Всего сказанного выше нам кажется достаточным, чтобы иметь право предположить необходимость для обнаружения экстаза особой нервной организации. Мы видели, что такого рода организация уже сама по себе располагаете к нервно-психическим явлениям, один из видов которых мы находим в экстазе. У своих крайних пределов экстаз подведен нами к эпилептической форме; в более слабом выражении он является одним из последствий того патологического изменения нормального организма, которое обнаруживается в общем расположении к душевным болезням, и притом к таким формам их, где представляется расстройство не столько мыслительной, сколько нравственной стороны субъекта.
Глава X. Пламя животного начала
«Сомнамбулизм, говорит метафизик нашего времени, сэр Гамильтон – один из самых трудных, запутанных вопросов науки. С одной стороны, чудеса сомнамбулизма столь удивительны, что им нельзя верить; с другой – они так очевидны и такое множество свидетелей подтверждает их действительное существование, что невозможно совершенно отказать в вере фактам, приводимыми столькими добросовестными авторитетами в этом деле.» («Sir W. Hamilton's Lectures on Metaphysics and logic» vol. II, p. 274.)

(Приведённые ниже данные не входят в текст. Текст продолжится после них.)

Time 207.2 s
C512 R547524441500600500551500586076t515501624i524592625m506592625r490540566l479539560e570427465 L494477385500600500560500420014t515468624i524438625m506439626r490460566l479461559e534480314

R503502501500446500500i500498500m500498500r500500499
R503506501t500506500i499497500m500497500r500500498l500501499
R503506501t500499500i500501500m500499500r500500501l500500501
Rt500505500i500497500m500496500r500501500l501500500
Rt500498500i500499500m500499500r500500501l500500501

Это состояние недоумения между верой и отрицанием, – невозможностью поверить и невозможностью не верить – и есть то состояние ума, в котором должен находиться всякий добросовестный мыслитель при обсуждении тех явлений, которых он сам не видел, но которые представляются ему в исследованиях людей, стоящих выше всякого упрека во лжи или шарлатанстве. Мюллер, один из знаменитейших отрицателей месмеризма, по-видимому, не испытал на опыте действия его и даже не исследовал его по книгам, иначе он убедился бы, что самые странные из этих чудес скорее подтверждают главные начала его учения, чем противоречат им. Он бы увидел, что их можно объяснить взаимной симпатией чувств, законами отражения, посредством мозговых отправлений (Физиология чувств, стр. 1311) и; тем, что «умственное начало или причина умственных феноменов не заключается в одном мозгу, но в пассивном состоянии распространена по всему организму» (там же, стр. 1355). Сила нервов, защищаемая Бэном, также может служить истолкованием многого, что казалось невероятным тем физиологам, которые не заблагорассудили отделить подлинных феноменов месмеризма от обманов шарлатанства.

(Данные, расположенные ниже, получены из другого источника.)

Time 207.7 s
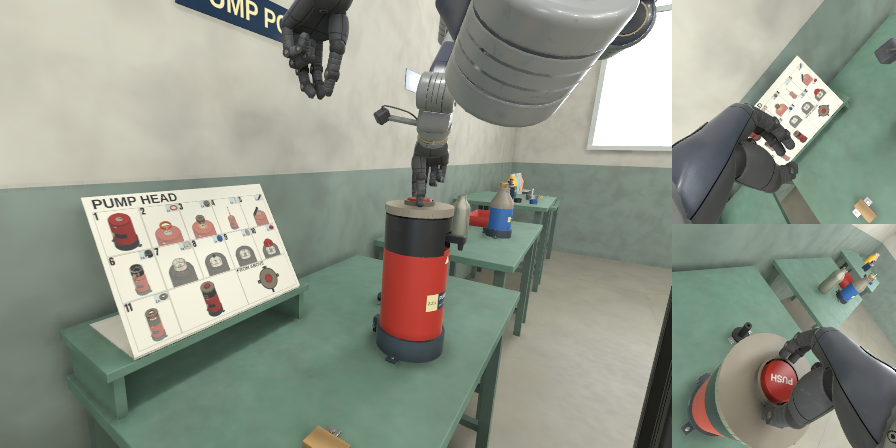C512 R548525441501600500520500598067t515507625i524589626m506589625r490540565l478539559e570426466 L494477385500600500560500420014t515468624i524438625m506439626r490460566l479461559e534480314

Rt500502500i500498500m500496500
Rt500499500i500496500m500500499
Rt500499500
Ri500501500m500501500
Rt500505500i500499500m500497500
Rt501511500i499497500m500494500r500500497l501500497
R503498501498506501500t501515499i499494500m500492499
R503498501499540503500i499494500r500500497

Куда ни взглянем, во все времена и у всех народов мы видим одинаковые верования, основанные на том, что есть иные натуры, имеющие власть над другими, с которыми они имеют какое-то непонятное сродство, и даже, в очень редких случаях, они имеют власть над бездушными телами. По теории Декарта «те частицы крови, которые входят в мозг, не только питают и поддерживают его, но еще производят в нем чистое, яркое пламя, именуемое животным началом [14]. Тот же Декарт, в конце своего сочинения о человеке, говорит, что это пламя такого же состава, как и пламя, заключающееся в бездушных предметах. Это мнение только подтверждается новейшими теориями: что электричество в большей или меньшей степени находится во всех, или почти во всех, известных предметах.
Теперь мы предложим вопрос, но только вопрос, а не свое мнение: не заключается ли в электрическом или каком другом сродственном ему, но еще менее известном нам токе, какой-нибудь силы, которая на одну натуру может действовать сильнее, чем на другую, и посредством которой можно себе объяснить таинственное влияние, только что упомянутое?